Regia di Wolfgang Petersen vedi scheda film
U-Boot 96 è un film importante nella cinematografia tedesca, a suo modo un film simbolo e soprattutto un film di svolta. Ed è importante anche l'anno della sua uscita, il 1980, che segna il passaggio del cinema tedesco da una prevalenza autoriale, di film di significativa critica sociale, realizzati da Autori spesso poco attenti ai gusti del pubblico e rivolti specialmente ad un pubblico qualificato, realizzati, molto frequentemente, con pochi mezzi finanziari e tante idee. Basti pensare al cinema di quella schiera di autori che si troveranno coinvolti nel progetto di Germania in autunno (1978): solo per fare qualche nome, Fassbinder, Schlöndorff, Kluge, Fleischmann. Nel 1980 la casa di produzione Bavaria finanzia, con grandi mezzi economici, questo kolossal bellico di Wolfgang Petersen e il cinema tedesco non è più lo stesso. In quel 1980, Fassbinder, probabilmente l'Autore per eccellenza del decennio dei Settanta (ma anche un artista forse più conosciuto ed amato dopo la sua morte che non in vita), si avvia alla conclusione della sua frenetica attività di regista, mentre Schlöndorff gira un bellissimo film - Il tamburo di latta, tratto da una delle opere letterarie più importanti del dopoguerra tedesco - mille miglia lontano dalle pellicole ruvide del quindicennio precedente. Tullio Kezich, che nella sostanza stronca il film di Petersen, intuisce in diretta questo cambiamento e lo "denuncia", forse con una punta d'invidia per lo stato del cinema italiano: «Non pago dell'affermazione dei suoi registi d'élite, il cinema tedesco cerca di uscire dal ghetto del film d'essai per imporsi internazionalmente nel settore dello spettacolo popolare. La Bavaria punta grosso su questo film da 10 miliardi...» (recensione del 1980). Alla svolta degli anni Ottanta, il cinema delle Germania Occidentale cambia segno: il punto di non ritorno è la morte di Fassbinder, ma l'inizio del decennio coincide con una totale diaspora degli Autori nati con il Manifesto di Oberhausen. Nel 1984 risorgerà Edgar Reitz con Heimat e continuerà a produrre qualche film engagé Margarethe von Trotta, ma il cinema tedesco si orienterà sul prodotto da esportazione, con film quali La storia infinita (1984) e Momo (1986).

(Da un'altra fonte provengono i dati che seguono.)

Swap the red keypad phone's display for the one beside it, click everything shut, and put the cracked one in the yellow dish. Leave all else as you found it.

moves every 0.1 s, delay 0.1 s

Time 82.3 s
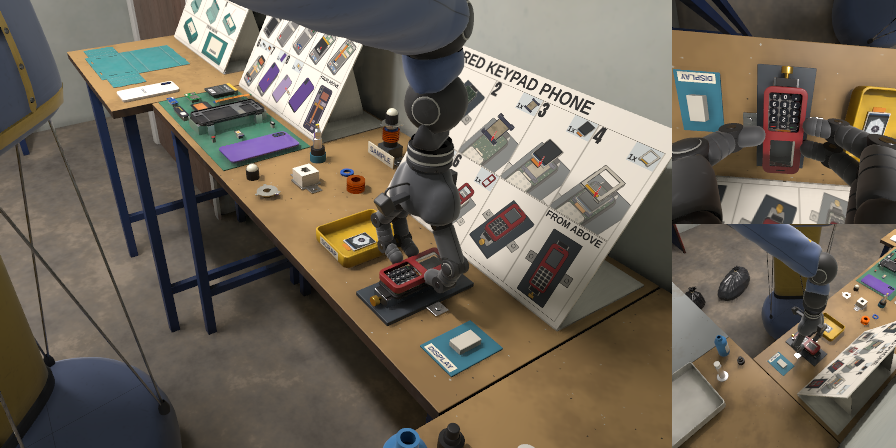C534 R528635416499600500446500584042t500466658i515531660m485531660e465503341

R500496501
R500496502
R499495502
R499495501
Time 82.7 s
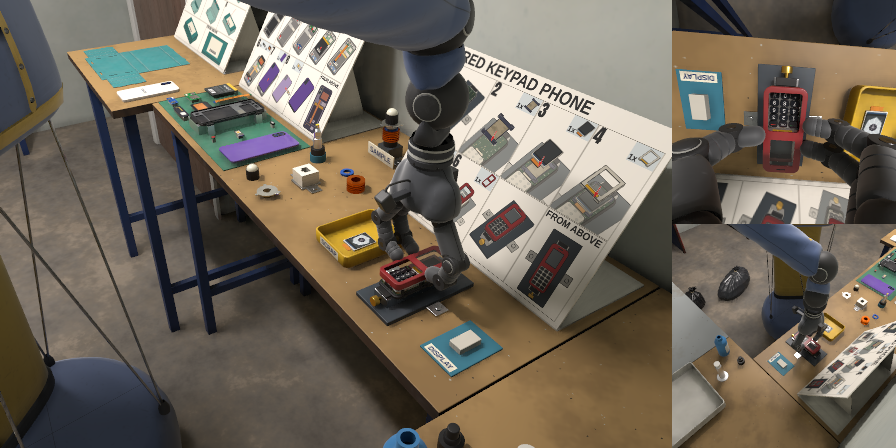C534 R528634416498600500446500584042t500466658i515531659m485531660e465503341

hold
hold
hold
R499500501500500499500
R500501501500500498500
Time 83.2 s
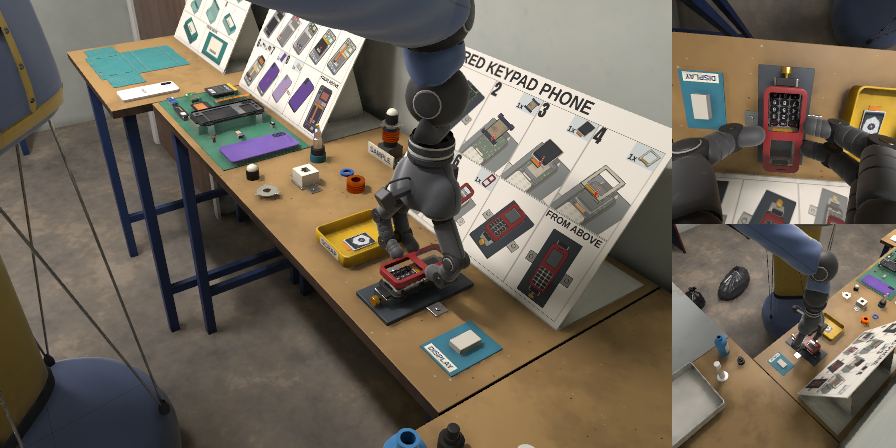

U-Boot 96, nella versione director's cut di tre ore e un quarto voluta da Petersen, aumenta il senso di sfinimento e di claustrofobia che è tipico dei film ambientati sui sommergibili. Siamo soltanto nel 1941 - gli USA ancora non sono entrati in guerra - ma l'avventura del sottomarino del comandante Lehmann sembra già una metafora del destino bellico della Germania nazista. I marinai, infatti, sembrano (peraltro, tranne un giovane guardamarina, tutti fin troppo denazificati) già rassegnati a non vedere la fine della guerra. In ogni caso, non si può negare al primo kolossal europeo di Petersen l'efficacia della ricostruzione della vita sommergibilistica, un senso dello spettacolo già spiccato (senza concessioni allo happy ending) e una resa figurativa di tutto rispetto.
Tutti funzionali gli interpreti principali. Tra i minori, si vede Günter Lamprecht (che nello stesso 1980 fu Franz Biberkopf per il Berlin Alexanderplatz di Fassbinder), nella parte del capitano della nave Weser, personaggio che dimostra ai sommergibilisti che chi sta sopra la superficie dell'acqua non ha la minima idea di cosa significhi combattere in una scatoletta d'acciaio, in balia di tante variabili, ed in sostanza nelle mani di Dio.